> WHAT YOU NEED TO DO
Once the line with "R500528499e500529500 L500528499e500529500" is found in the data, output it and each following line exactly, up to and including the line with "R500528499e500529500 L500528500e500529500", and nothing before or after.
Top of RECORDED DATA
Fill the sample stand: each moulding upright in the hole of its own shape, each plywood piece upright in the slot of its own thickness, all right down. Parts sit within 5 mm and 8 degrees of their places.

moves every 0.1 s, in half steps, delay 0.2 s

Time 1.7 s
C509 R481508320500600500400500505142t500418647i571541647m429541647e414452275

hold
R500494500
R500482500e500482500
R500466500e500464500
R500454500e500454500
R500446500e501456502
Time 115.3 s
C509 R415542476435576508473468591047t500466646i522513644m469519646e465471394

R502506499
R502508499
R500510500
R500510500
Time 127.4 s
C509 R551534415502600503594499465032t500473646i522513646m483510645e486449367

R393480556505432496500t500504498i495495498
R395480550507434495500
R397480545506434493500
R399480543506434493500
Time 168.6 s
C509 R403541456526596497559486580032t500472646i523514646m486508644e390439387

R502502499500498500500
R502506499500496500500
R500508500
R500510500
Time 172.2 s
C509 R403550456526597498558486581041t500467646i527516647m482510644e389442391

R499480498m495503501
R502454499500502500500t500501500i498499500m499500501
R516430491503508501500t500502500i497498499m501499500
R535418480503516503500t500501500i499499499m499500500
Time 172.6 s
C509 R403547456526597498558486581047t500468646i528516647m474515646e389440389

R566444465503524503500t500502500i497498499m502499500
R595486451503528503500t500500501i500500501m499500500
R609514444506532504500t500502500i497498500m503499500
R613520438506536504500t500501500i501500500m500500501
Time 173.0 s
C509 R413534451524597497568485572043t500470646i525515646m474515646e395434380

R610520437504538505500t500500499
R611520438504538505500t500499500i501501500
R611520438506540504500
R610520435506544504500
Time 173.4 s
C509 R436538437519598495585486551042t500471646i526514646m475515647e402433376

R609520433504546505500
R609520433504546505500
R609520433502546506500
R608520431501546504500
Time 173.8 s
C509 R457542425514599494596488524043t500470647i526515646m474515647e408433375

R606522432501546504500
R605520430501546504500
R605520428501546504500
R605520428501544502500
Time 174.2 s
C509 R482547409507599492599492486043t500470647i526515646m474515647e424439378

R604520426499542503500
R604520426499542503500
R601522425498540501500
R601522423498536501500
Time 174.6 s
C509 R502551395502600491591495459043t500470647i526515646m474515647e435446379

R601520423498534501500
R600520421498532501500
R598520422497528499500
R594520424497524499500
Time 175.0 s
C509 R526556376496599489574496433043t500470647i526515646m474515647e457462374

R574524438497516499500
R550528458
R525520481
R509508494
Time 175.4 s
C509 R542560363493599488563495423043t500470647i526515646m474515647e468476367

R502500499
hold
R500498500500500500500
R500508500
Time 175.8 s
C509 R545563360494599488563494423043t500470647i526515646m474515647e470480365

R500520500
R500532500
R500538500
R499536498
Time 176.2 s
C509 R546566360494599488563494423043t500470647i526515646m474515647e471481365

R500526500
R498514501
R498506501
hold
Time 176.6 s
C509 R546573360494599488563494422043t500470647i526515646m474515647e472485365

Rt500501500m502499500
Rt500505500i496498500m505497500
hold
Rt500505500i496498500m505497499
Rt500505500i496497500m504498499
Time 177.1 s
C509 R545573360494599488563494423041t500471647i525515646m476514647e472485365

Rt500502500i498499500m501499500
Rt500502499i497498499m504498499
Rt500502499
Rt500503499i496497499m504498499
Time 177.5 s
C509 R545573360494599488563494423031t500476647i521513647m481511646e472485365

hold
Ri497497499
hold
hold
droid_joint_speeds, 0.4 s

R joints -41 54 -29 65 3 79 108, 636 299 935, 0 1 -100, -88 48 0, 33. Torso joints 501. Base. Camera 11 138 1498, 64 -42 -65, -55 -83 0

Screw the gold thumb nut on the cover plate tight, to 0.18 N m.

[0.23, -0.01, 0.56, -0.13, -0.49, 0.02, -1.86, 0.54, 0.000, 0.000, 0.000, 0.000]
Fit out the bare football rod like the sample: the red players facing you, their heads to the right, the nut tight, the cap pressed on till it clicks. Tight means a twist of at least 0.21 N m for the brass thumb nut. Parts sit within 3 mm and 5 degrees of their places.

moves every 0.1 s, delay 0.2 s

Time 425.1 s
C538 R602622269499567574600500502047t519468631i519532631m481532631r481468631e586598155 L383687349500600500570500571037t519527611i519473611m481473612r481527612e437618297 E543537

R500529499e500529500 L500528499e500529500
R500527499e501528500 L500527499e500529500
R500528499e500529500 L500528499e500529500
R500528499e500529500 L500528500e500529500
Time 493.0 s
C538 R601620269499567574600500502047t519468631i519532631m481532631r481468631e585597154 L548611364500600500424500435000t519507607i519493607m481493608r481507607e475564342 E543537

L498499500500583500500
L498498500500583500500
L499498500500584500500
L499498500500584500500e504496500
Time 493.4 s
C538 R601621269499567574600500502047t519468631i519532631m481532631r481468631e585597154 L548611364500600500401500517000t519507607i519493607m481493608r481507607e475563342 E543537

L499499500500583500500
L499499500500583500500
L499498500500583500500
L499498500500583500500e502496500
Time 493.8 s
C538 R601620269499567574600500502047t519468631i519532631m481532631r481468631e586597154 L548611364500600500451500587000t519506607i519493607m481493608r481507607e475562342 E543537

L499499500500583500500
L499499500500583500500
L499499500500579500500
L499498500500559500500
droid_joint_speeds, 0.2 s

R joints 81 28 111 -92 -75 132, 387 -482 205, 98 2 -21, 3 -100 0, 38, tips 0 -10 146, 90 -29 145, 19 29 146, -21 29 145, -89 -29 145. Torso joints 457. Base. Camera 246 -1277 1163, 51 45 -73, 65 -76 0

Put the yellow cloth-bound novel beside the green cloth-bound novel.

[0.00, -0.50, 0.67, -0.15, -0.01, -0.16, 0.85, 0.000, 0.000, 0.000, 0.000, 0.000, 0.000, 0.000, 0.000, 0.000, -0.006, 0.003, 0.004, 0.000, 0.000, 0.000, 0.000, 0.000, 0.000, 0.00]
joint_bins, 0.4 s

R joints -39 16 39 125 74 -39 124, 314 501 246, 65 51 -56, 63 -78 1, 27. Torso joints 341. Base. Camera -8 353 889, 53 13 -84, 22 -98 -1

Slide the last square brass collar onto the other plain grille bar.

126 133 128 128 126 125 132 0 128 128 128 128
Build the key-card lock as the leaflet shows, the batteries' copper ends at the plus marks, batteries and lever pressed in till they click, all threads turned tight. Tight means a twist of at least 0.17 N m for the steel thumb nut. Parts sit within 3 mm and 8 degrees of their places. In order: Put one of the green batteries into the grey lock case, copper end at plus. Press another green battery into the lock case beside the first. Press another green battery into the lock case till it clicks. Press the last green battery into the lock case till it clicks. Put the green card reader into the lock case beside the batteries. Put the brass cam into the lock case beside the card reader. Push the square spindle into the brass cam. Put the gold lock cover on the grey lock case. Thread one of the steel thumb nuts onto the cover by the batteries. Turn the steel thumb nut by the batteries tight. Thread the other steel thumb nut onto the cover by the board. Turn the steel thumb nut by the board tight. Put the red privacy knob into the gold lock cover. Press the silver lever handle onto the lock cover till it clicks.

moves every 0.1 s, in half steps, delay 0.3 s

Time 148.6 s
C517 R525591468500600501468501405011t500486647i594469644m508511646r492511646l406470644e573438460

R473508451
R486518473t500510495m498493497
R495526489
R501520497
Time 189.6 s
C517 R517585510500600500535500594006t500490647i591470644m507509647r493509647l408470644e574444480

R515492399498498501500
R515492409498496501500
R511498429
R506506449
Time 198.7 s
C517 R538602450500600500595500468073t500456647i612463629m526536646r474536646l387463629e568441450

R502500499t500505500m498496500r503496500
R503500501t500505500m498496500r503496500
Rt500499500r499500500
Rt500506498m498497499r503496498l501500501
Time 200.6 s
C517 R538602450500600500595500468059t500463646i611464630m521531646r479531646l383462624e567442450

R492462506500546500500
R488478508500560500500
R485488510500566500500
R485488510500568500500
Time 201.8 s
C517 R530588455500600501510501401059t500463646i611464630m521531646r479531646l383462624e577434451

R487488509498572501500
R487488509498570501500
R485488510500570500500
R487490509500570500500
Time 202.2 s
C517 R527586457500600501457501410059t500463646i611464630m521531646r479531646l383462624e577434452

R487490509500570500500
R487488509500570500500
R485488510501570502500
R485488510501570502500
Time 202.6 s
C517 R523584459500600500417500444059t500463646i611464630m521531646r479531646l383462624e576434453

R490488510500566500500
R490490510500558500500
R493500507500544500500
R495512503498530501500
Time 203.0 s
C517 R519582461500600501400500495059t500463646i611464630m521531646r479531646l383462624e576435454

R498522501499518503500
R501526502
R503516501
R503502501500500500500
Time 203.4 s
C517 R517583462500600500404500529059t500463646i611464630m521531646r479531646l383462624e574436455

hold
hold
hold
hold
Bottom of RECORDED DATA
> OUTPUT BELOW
R500528499e500529500 L500528499e500529500
R500528499e500529500 L500528500e500529500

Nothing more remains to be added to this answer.